Kesenjangan Digital yang Melebar: Meskipun AI menjanjikan potensi besar, manfaatnya mungkin tidak didistribusikan secara merata secara global. Investasi substansial yang diperlukan untuk membangun ekosistem AI yang kompetitif berisiko menciptakan kesenjangan yang lebih tajam antara ‘yang punya’ AI dan ‘yang tidak punya’. Negara-negara berkembang, seringkali kekurangan modal, infrastruktur, dan keahlian khusus yang diperlukan, mungkin kesulitan untuk berpartisipasi secara berarti dalam revolusi AI. Hal ini dapat memperburuk ketidaksetaraan global yang ada, membuat negara-negara miskin semakin tertinggal dan berpotensi lebih bergantung pada teknologi yang dikembangkan dan dikendalikan oleh negara-negara kaya. Kerjasama internasional dan inisiatif yang bertujuan untuk mendemokratisasi akses AI dan pembangunan kapasitas sangat penting untuk mengurangi risiko ini.

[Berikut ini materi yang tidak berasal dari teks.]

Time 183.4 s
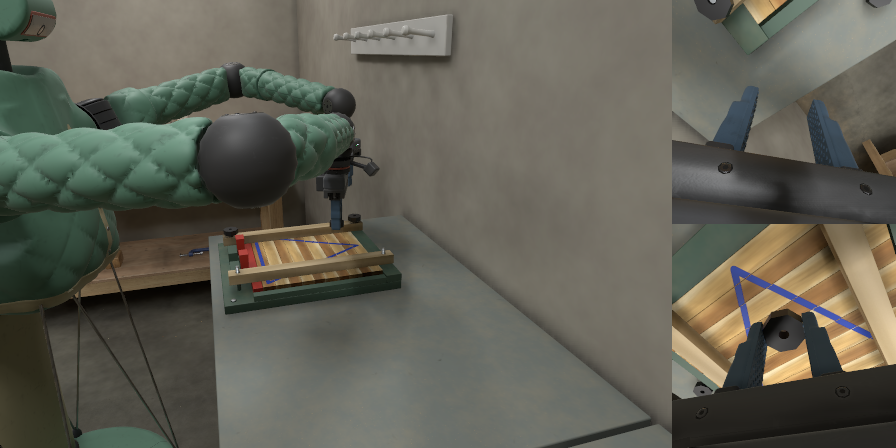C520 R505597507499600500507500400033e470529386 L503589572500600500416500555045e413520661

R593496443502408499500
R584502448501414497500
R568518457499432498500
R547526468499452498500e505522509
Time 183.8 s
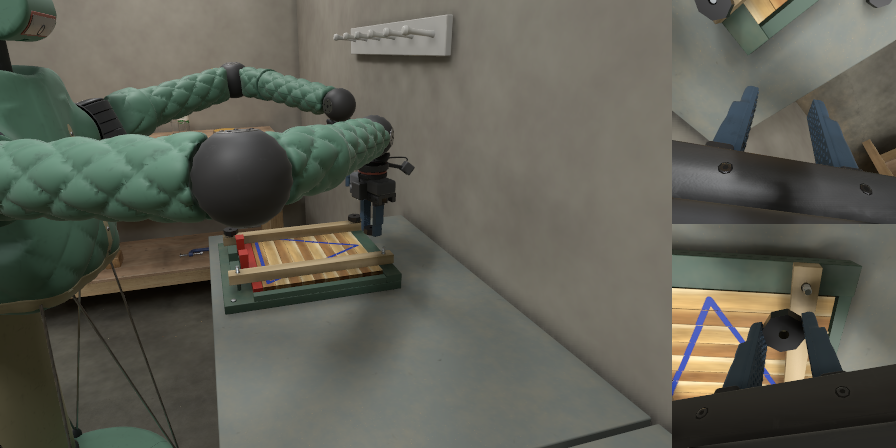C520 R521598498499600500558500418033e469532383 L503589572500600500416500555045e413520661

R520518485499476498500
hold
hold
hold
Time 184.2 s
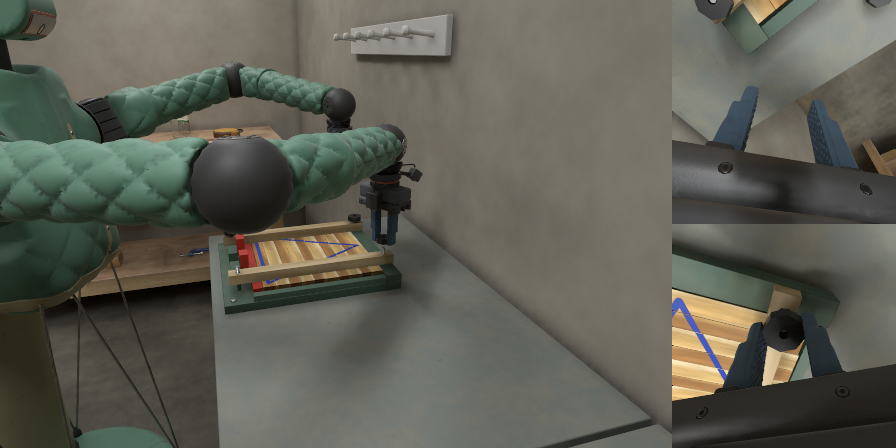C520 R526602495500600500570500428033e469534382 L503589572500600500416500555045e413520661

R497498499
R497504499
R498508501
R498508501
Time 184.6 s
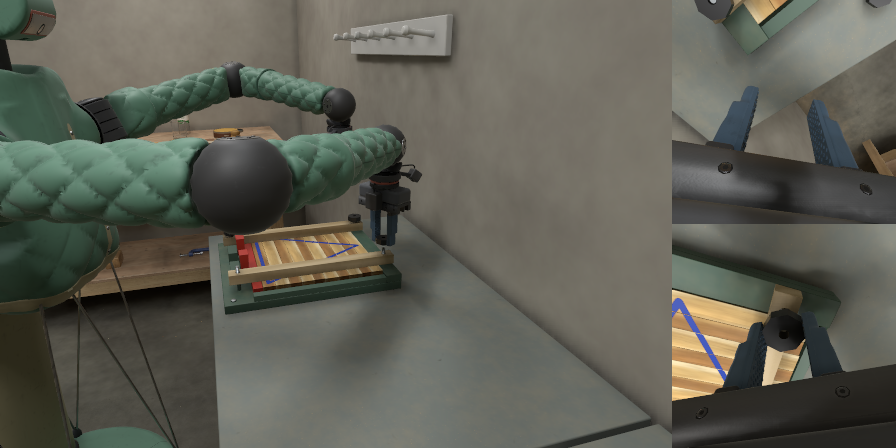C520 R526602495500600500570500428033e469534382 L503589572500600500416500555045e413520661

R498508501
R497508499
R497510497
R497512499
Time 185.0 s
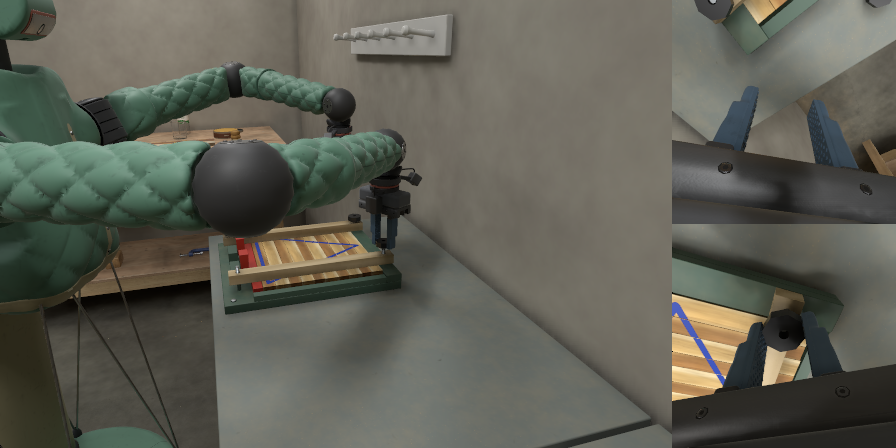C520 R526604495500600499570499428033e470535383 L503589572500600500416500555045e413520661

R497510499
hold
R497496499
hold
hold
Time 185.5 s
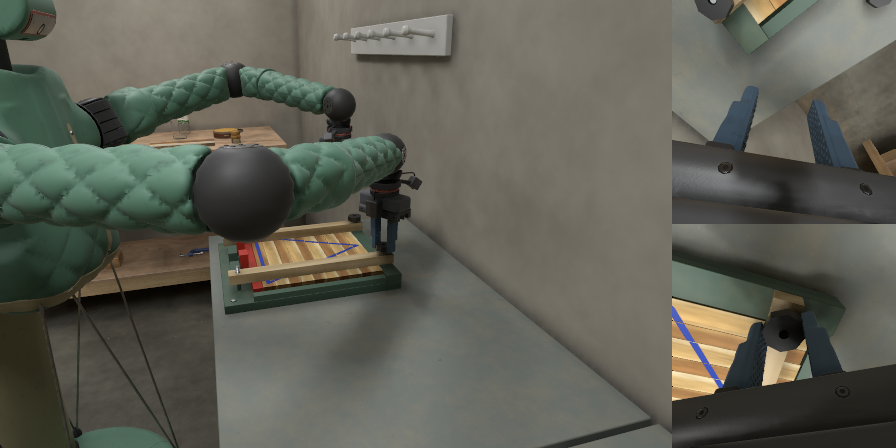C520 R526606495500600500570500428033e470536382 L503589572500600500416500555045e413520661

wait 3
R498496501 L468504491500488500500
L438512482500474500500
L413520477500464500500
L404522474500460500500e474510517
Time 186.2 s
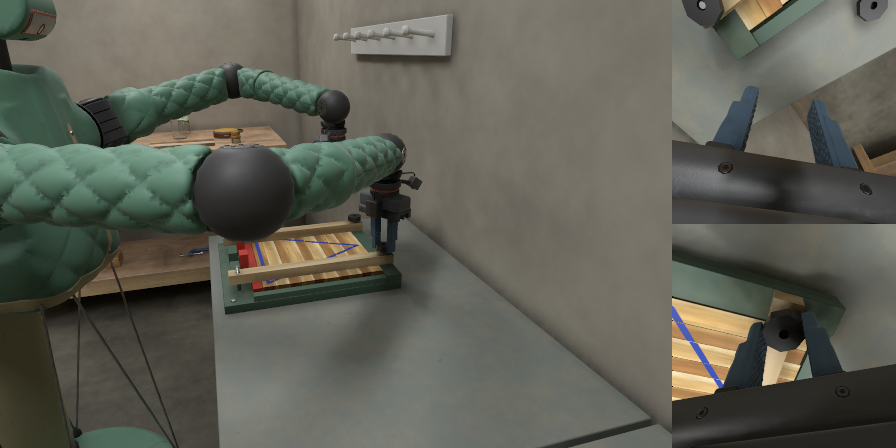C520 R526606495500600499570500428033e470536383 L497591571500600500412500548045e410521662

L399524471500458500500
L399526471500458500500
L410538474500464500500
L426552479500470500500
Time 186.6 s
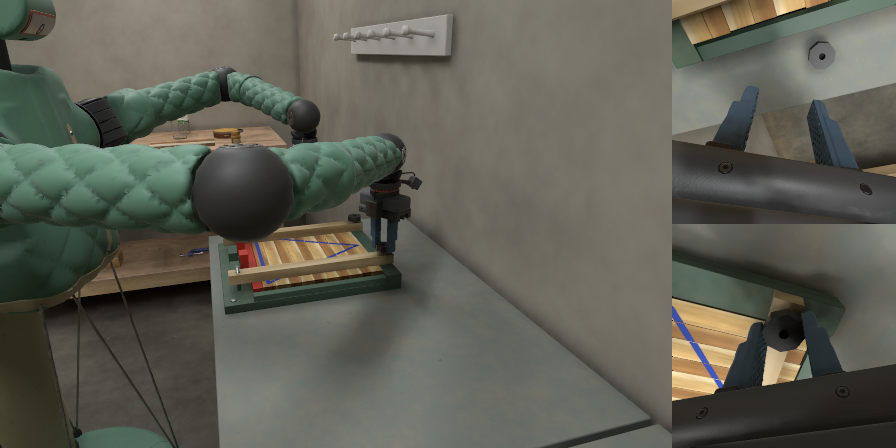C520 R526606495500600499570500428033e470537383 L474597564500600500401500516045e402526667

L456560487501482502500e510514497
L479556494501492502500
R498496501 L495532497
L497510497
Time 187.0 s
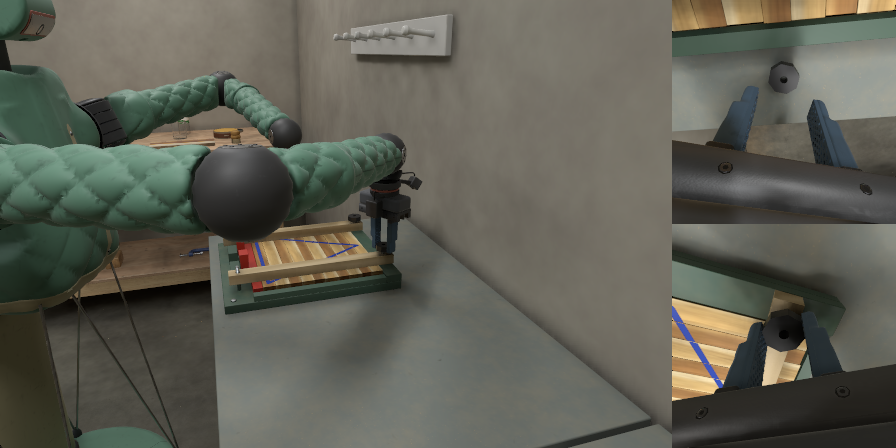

Aliansi dan Blok di Era AI: Sama seperti negara-negara membentuk aliansi berdasarkan ideologi politik atau kepentingan keamanan bersama di masa lalu, kita mungkin melihat munculnya kemitraan baru yang berpusat pada pengembangan dan tata kelola AI. Negara-negara mungkin bersekutu berdasarkan pendekatan bersama terhadap etika AI, standar privasi data, atau inisiatif penelitian kolaboratif. Sebaliknya, persaingan dapat menyebabkan blok-blok saingan bersaing untuk dominasi teknologi. Pilihan strategis yang dibuat negara-negara saat ini mengenai pengembangan AI dan kolaborasi internasional akan secara signifikan membentuk posisi geopolitik mereka selama beberapa dekade mendatang. Pencarian kapabilitas AI yang berdaulat, seperti yang disoroti oleh Mensch, oleh karena itu tidak terpisahkan dari perhitungan strategis yang lebih luas yang harus dibuat oleh negara-negara di papan catur geopolitik baru ini.